July 8 (Bloomberg) -- Citigroup Inc. raised Russian equities to overweight, citing low valuations for making them its preferred pick in central and eastern Europe, the Middle East and Africa.
Russian equities have the cheapest valuations among 21 emerging markets tracked by Bloomberg. The Micex Index trades at 5.1 times its 12-month estimated earnings, having lost about 8.5 percent this year, compared with a multiple of 9.5 for the MSCI Emerging Markets Index, which is down 14 percent.
Oil prices and dividend yields are the key drivers for the Russian market, the Citi analysts, who have an overweight recommendation on the nation’s financial and energy sectors, said in an e-mailed note. The dollar’s recovery will push Russia’s inflation higher, supporting resource-linked stocks over equities dependent on domestic consumption, they said. Slowing economic growth means the central bank won’t cut rates, according to the report.
“Russia sits as our preferred CEEMEA market for the second half of 2013 due to valuation reasons,” Citi strategist Richard Schellbach said in the note. “We note that investor skepticism towards the market is high, and underperformance relative to emerging markets has continued throughout the first half of 2013.”
Russia’s economy grew 1.6 percent in the first three months, the slowest pace since 2009. Bank Rossii held its refinancing rate at 8.25 percent on June 10 after inflation accelerated for a second month in May to the fastest pace in 21 months.
Citi rates South African and Turkish stocks neutral on “shaky” social and political backdrops and valuations, and has an underweight recommendation for Poland and Egypt.
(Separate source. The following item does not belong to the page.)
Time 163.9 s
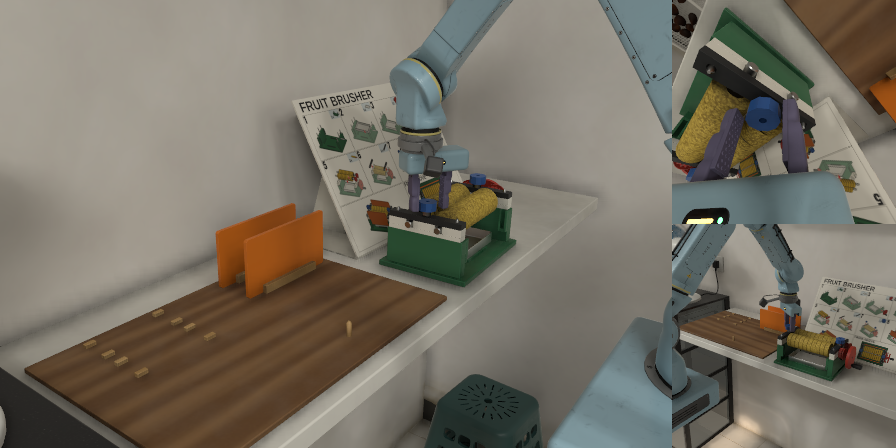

Analysts are also neutral on Czech and Hungarian equities.
Latin America is Citi’s least preferred emerging-market region where it sees “further disappointments” from the Brazilian market in the next few months on “weak” economic data, the foreign-exchange effect on earnings and political unrest. Citi sees Brazil rebounding in the first half of 2014 and Mexico offering a “safe play” in the region with the possibility of underperformance in the near term as fixed-income and foreign-exchange markets adjust to higher U.S. bond yields, according to the note.
Citi prefers Asia among emerging markets, citing benefits from expanding central bank balance sheets, current account surpluses, “large” reserves and space for further monetary easing. The recent drop in China’s equities amid the liquidity crunch is a buying opportunity, the analysts wrote.